Fig. 5: Multidimensional omics analysis between high- and low-risk samples divided by 51-GPS.
figure 5

a Differences in the frequency of non-silent mutant genes and c significant CNVs between the two risk clusters. Genes with non-silent variants in top 50 and significant genomic regions were depicted on the OncoPrint. Bars on top and to the right of the graph show the number of mutant genes or CNVs in each patient and gene, respectively. The left side of the dotted line represents the low-risk samples predicted by 51-GPS; the right side represents the high-risk samples. b Comparison of expression levels of signature gene SFRP4 with paired gene ATP23 between high- and low-risk samples. The blue bots represent reference gene (ATP23), green triangles represent the expression of SFRP4 in low-risk samples and red triangles represent the expression of SFRP4 in high-risk samples.
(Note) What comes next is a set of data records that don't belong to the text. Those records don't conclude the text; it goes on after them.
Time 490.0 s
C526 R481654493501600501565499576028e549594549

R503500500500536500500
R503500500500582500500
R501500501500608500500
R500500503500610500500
For the 221 samples with CNV data, we found six genomic regions, containing three amplification regions and three deletion regions, with significantly different CNV frequencies between the 93 low- and 96 high-risk cluster (Fisher’s exact test, p < 0.05, Fig. 5c). Importantly, 54 EMT-related genes are located in these chromosome regions. For example, AGR2 is a member of protein disulfide isomerase (PDI) family, located at chromosome 7p21.3, with significant amplification frequency that promotes migration of CRC cells.41 PPARG located at chromosome 3p26.3, with significantly high deletion frequency and low expression level, has been identified as an important step in CRC progression.42 RAF1 also located at 3p26.3 is a proto-oncogene that serves as a pivotal member downstream of epidermal growth factors, whose copy number deletion influences cell growth, survival and differentiation.43 Besides, the loss of 3p26.3 is an independent prognostic factor in patients with oral squamous cell carcinoma.44 Especially, our study demonstrating that SFRP4 had not only high-frequency mutation and significantly high expression, but also significant copy number variation in high-risk samples, reinforces the proposed function of driving metastasis for SFRP4 in stage II CRC.
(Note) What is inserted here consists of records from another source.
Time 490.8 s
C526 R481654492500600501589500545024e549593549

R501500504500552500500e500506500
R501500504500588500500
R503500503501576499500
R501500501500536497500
In conclusion, the high-risk samples predicted by 51-GPS had high-frequency mutation and copy number variants, which will lead to poor outcomes.

Discussion

EMT has been reported to play a crucial role in mediating tumour metastasis. In this study, based on the hypothesis that the stage II patients who relapse after surgery could be primarily attributed to micrometastasis, we developed a gene pair signature using EMT-related genes for predicting post-surgery relapse risk of stage II CRC patients. The signature showed robust prognostic efficiency across different platforms, and achieved better predictive performance than other known signatures. Although the IRGPI was also constructed by REO-based individualised prognostic method, it did not perform predictive capacity for the RNA-seq dataset from TCGA, and it was validated without considering the specificity of stage. This suggests that EMT may play a more important role in relapse of stage II CRC than immune micro-environmental changes.
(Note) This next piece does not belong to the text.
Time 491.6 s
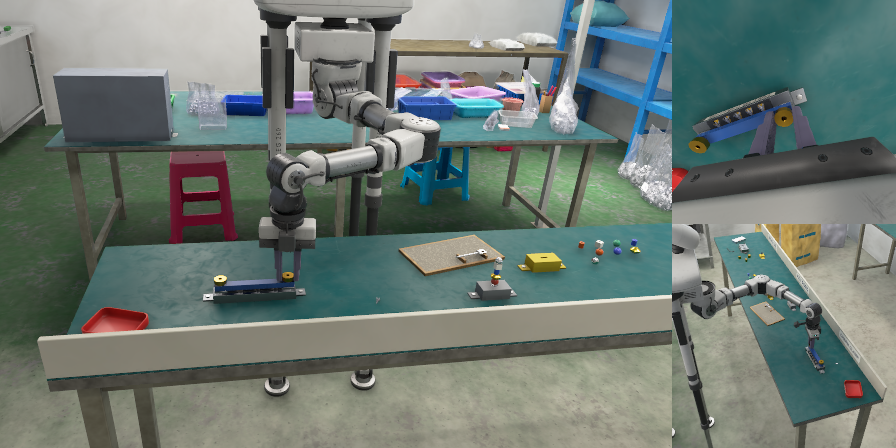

The prognostic signature associated with EMT may open up a special perspective for exploring the mechanism of relapse for stage II CRC. The GSEA analysis indicted that EMT-related functional gene sets achieved high enrichment scores in high-risk samples. Multidimensional omics analysis demonstrated that some EMT-related genes had high-frequency mutation and CNVs in high-risk samples, which may be driver genes in micrometastasis of CRC. Furthermore, loss-of-function antisense approach showed that metastasis-related genes between high- and low-risk cluster regulated the metastatic potential of colon cancer in vitro. All the results could illustrate the role of EMT in the relapse, that is, micrometastasis of stage II CRC.

In conclusion, the EMT-related prognostic signature can be a useful predictive tool to figure outpatients at high risk of relapse, and can facilitate personalised management of patients with stage II CRC. Besides, by analysing the molecular changes between two risk clusters, we revealed the potential molecular mechanisms for differences in the risk of relapse in stage II CRC.